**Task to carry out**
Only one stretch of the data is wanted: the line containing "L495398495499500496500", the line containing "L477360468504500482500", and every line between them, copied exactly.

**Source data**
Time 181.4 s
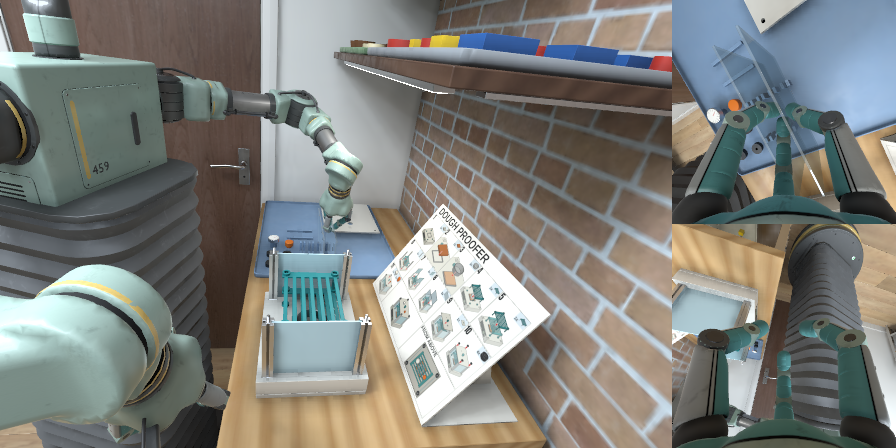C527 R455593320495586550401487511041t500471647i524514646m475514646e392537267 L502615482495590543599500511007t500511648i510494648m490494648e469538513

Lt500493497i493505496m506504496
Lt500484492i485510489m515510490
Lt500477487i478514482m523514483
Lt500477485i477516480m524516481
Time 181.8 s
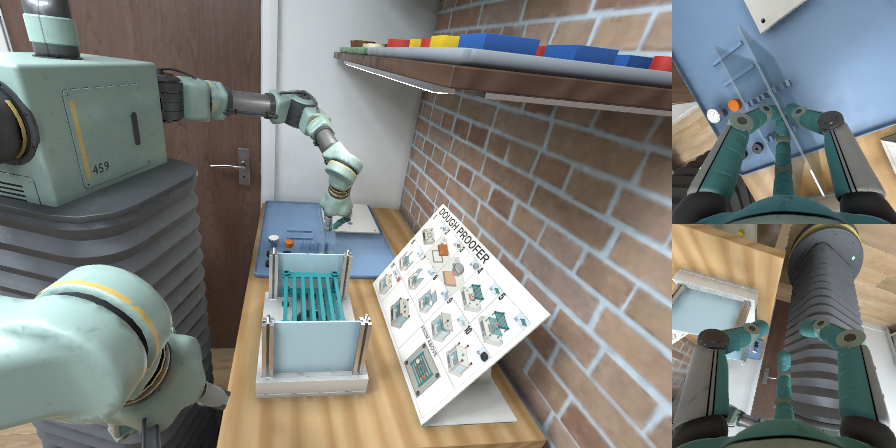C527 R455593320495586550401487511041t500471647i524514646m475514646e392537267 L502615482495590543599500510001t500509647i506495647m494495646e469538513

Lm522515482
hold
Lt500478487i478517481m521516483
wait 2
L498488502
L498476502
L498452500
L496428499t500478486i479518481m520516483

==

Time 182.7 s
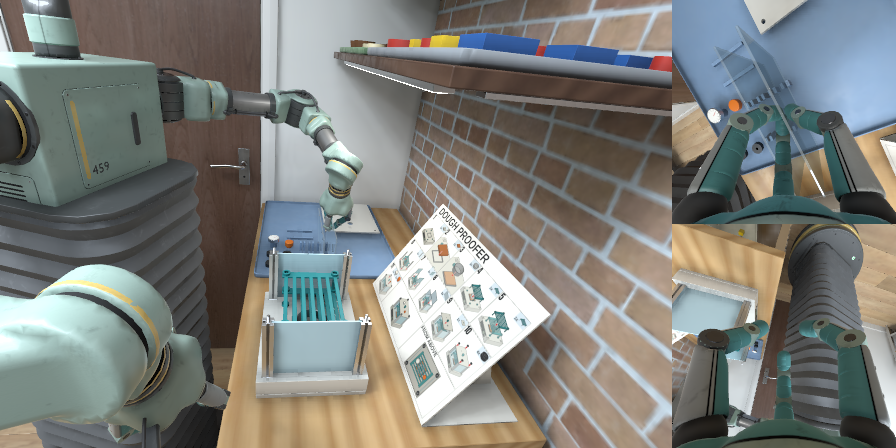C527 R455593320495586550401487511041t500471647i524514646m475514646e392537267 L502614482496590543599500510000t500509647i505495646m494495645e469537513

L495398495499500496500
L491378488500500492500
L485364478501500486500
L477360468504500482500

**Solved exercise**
L495398495499500496500
L491378488500500492500
L485364478501500486500
L477360468504500482500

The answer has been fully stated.